Burns serves on the boards of several non-profit organizations, including the Council on Foreign Relations, Special Olympics, the Rockefeller Brothers Fund, the Center for the Study of the Presidency and Congress, the Richard
Lounsbery Foundation, the Atlantic Council, American Media Abroad, the Association of Diplomatic Studies and Training, the Appeal of Conscience Foundation and the Gennadius Library. He is vice chairman of the American Ditchley Foundation and serves on the Panel of Senior Advisors at Chatham House: the Royal Institute of International Affairs. He is a member of the Committee on Conscience of the United States Holocaust Memorial Museum. He is also a member of the American Academy of Arts and Sciences, the Trilateral Commission, the Order of Saint John and Red Sox Nation.

Burns served in the United States government for twenty-seven years. As a career Foreign Service Officer, he was Under Secretary of State for Political Affairs from 2005 to 2008; the State Department’s third-ranking official when he led
negotiations on the U.S.–India Civil Nuclear Agreement; a long-term military assistance agreement with Israel and was the lead U.S. negotiator on Iran’s nuclear program. He was U.S. Ambassador to NATO (2001–2005), Ambassador to Greece (1997–2001) and State Department Spokesman (1995–1997). He worked for five years (1990–1995) on the National Security Council at the White House where he was senior director for Russia, Ukraine and Eurasia Affairs and Special Assistant to President Clinton and Director for Soviet Affairs in the Administration of President George H.W. Bush. Burns also served in the American Consulate General in Jerusalem (1985–1987) where he coordinated U.S. economic assistance to the Palestinian people in the West Bank and before that, at the American embassies in Egypt (1983-1985) and Mauritania (1980 as an intern).
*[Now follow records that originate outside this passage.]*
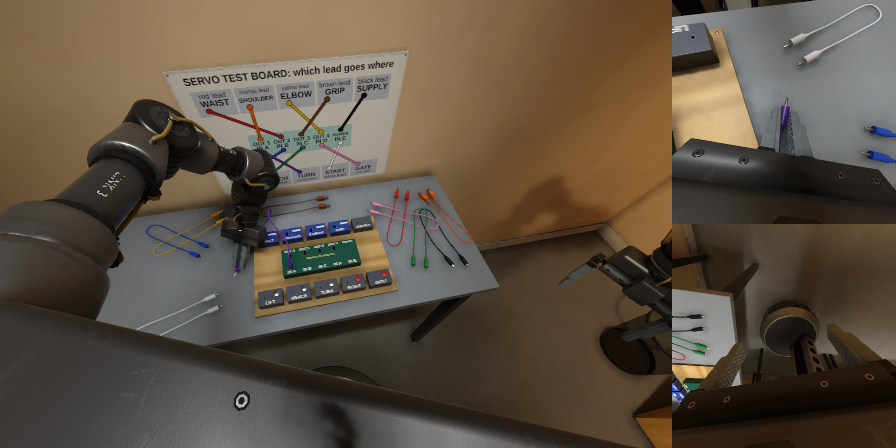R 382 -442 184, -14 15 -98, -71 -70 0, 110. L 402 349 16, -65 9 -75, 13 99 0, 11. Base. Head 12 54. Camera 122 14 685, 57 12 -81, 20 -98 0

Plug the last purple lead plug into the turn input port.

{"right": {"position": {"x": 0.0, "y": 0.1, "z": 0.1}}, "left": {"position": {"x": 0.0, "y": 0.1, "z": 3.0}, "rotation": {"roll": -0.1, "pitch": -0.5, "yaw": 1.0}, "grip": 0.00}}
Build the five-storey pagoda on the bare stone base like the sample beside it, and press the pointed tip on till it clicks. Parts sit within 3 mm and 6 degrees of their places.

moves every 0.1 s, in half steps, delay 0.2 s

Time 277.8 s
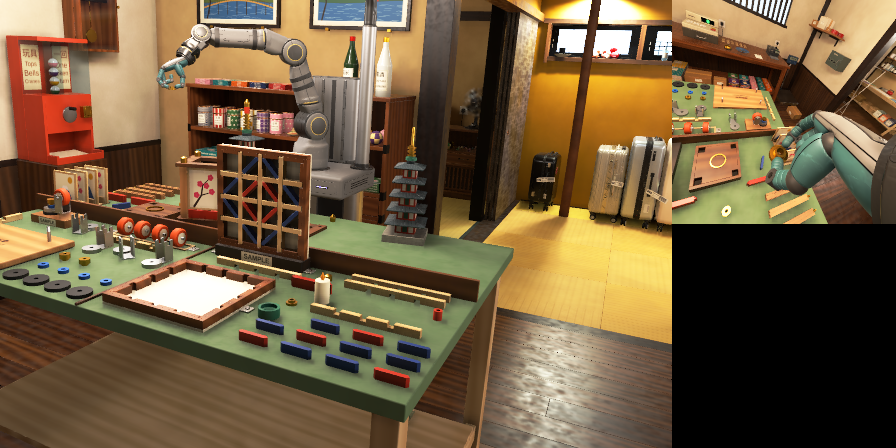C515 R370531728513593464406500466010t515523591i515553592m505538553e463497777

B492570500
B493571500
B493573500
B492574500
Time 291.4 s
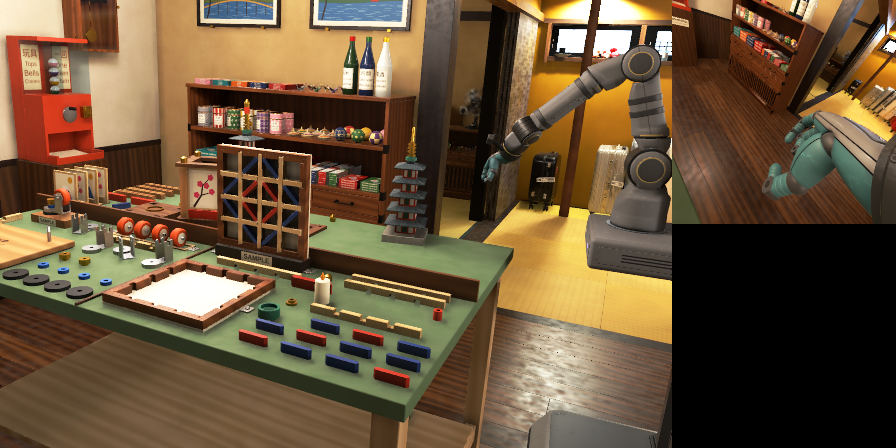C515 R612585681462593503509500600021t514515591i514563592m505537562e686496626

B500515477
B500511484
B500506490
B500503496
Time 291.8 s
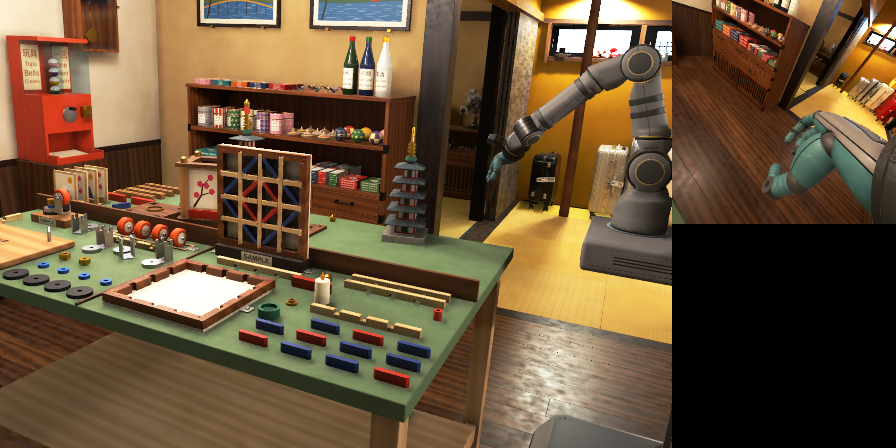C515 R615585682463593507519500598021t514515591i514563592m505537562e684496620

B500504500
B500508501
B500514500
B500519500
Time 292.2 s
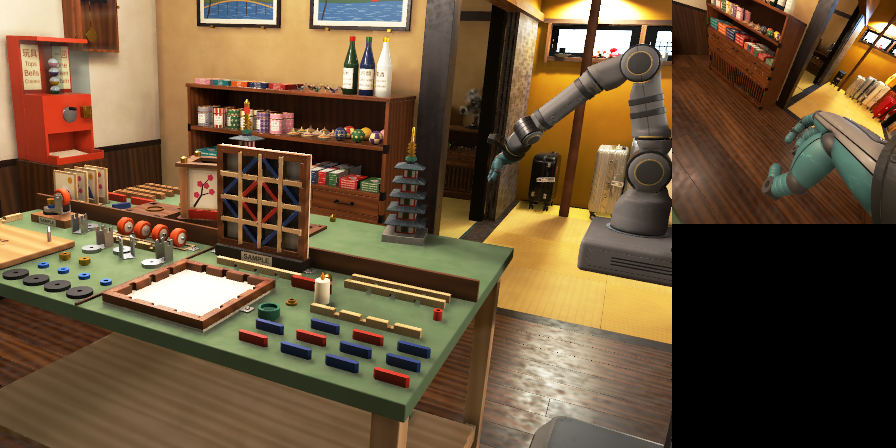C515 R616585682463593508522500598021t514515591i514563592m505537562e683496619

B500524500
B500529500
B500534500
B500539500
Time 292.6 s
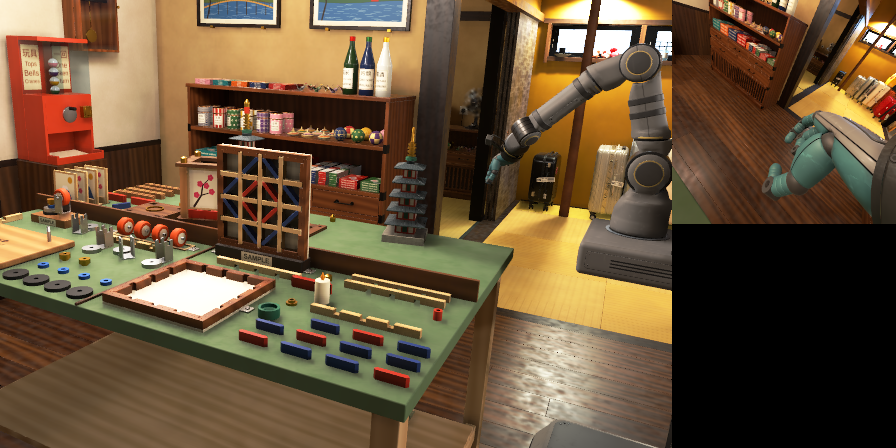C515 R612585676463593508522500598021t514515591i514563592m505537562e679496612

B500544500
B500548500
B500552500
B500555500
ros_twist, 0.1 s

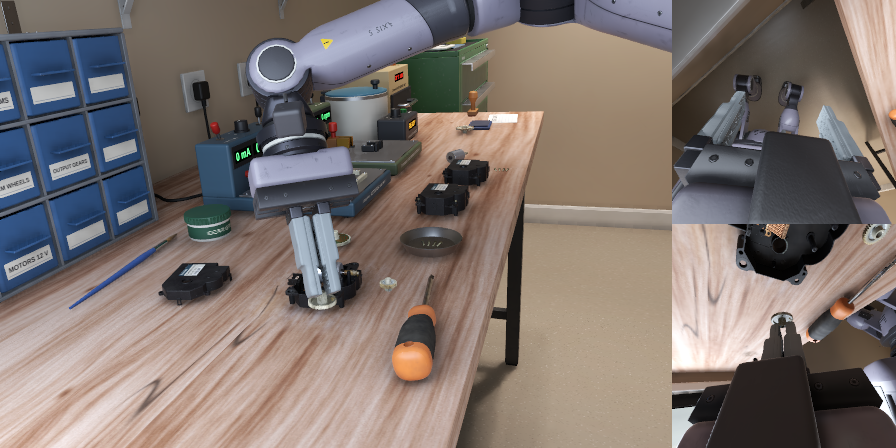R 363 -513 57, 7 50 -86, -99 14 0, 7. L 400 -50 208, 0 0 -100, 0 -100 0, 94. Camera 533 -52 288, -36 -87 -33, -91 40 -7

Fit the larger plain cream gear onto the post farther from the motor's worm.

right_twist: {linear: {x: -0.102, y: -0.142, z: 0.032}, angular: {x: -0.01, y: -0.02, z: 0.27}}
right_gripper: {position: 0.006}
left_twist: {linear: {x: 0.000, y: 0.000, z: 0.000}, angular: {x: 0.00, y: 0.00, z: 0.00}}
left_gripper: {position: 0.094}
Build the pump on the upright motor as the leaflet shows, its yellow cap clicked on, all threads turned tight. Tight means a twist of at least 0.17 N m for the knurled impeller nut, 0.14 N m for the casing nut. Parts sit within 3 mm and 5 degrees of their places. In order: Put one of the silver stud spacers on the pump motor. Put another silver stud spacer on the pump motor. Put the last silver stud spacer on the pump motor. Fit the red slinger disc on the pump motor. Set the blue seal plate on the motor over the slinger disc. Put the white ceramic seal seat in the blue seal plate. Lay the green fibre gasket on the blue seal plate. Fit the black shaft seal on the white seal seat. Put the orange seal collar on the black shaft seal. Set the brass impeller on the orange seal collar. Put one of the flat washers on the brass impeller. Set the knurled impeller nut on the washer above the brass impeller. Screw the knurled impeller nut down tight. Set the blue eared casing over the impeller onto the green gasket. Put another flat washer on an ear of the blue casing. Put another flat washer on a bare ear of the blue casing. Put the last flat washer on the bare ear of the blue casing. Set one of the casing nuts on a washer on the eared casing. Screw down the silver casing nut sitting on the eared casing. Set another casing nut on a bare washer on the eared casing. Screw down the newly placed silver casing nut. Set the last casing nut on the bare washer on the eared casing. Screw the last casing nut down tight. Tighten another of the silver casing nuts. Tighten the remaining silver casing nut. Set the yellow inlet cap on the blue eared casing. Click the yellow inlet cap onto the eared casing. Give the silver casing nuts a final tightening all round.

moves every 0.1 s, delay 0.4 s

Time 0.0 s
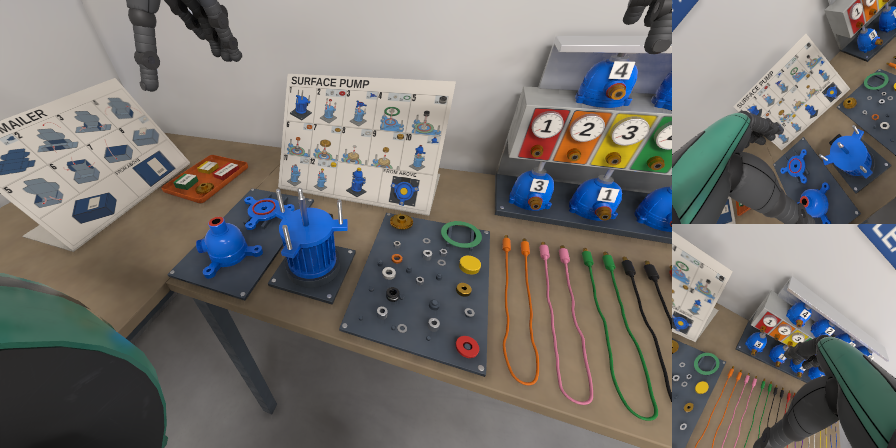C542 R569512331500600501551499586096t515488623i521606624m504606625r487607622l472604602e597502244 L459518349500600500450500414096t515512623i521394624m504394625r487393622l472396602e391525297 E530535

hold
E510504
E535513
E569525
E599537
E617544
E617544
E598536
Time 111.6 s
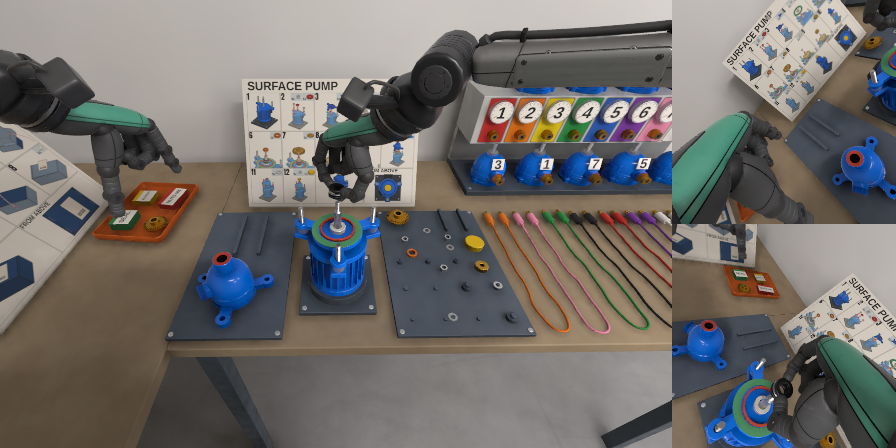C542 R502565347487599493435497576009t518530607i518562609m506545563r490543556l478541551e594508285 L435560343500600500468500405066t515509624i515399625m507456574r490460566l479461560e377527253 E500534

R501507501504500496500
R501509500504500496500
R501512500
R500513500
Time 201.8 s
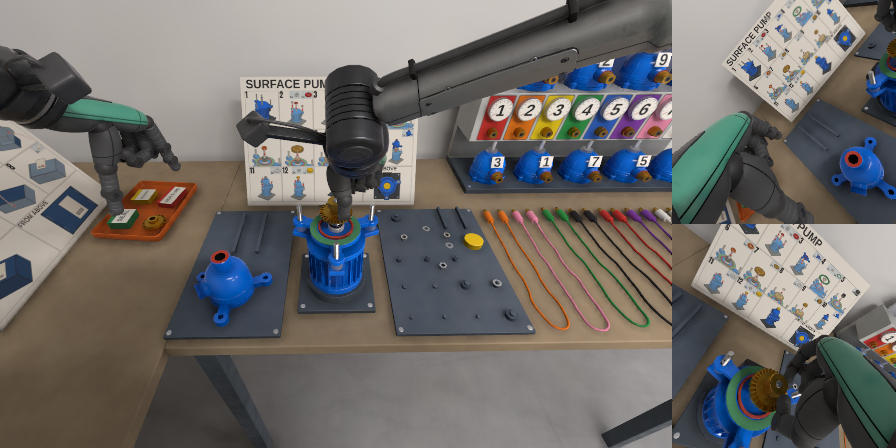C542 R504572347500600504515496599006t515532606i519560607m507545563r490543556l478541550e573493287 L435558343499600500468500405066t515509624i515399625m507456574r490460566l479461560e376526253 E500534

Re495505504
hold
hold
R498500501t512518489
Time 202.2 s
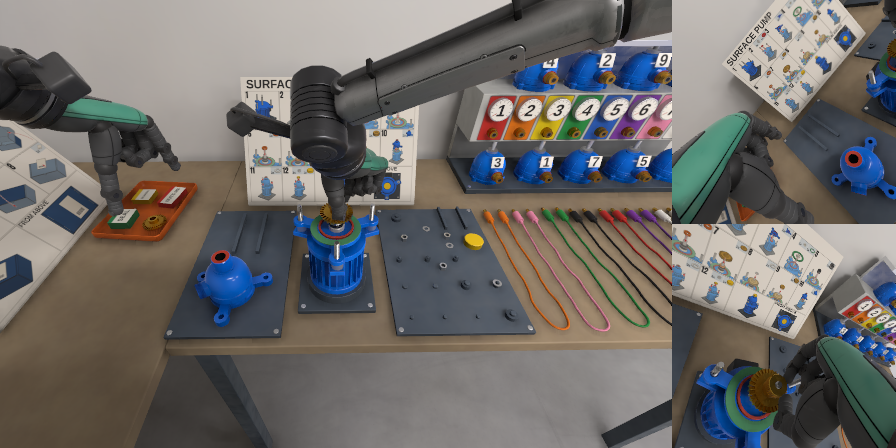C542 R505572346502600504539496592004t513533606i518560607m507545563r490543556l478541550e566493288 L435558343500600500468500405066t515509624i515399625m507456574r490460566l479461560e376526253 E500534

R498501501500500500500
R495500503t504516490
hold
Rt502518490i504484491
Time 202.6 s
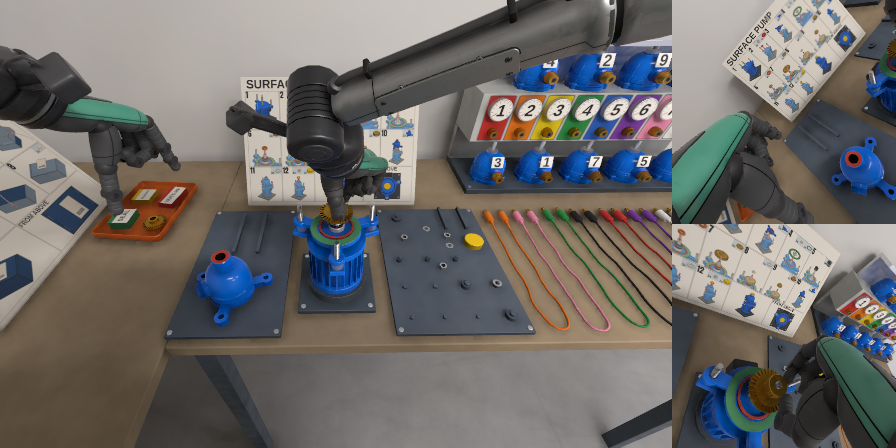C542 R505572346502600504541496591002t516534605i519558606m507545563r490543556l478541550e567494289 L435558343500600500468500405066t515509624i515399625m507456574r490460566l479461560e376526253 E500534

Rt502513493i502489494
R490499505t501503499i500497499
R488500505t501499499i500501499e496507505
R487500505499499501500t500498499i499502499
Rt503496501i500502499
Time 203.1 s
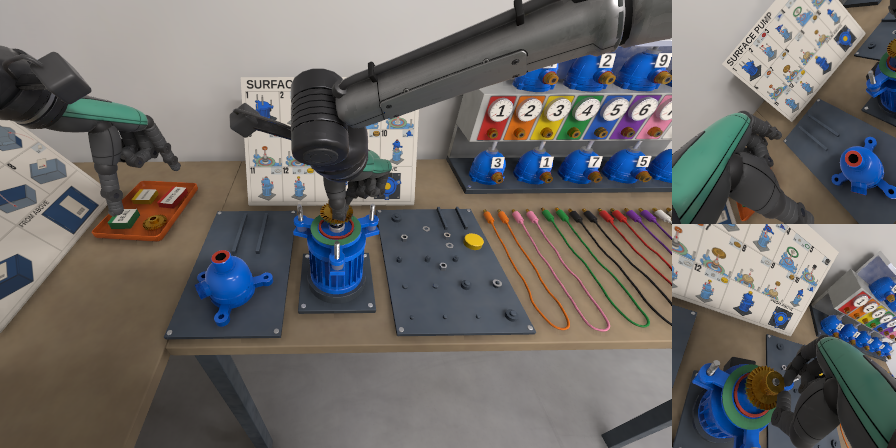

Burns has received twelve honorary degrees, the Secretary of State’s Distinguished Service Award, the Woodrow Wilson Award for Public Service from the Johns Hopkins University and the Boston College Alumni Achievement Award. He has a BA in History from Boston College (1978), an MA in International Relations from the Johns Hopkins School of Advanced International Studies (1980), and earned the Certificat Pratique de Langue Francaise at the University of Paris-Sorbonne (1977). He was a visiting Scholar at the Woodrow Wilson Center for International Scholars in summer 2008.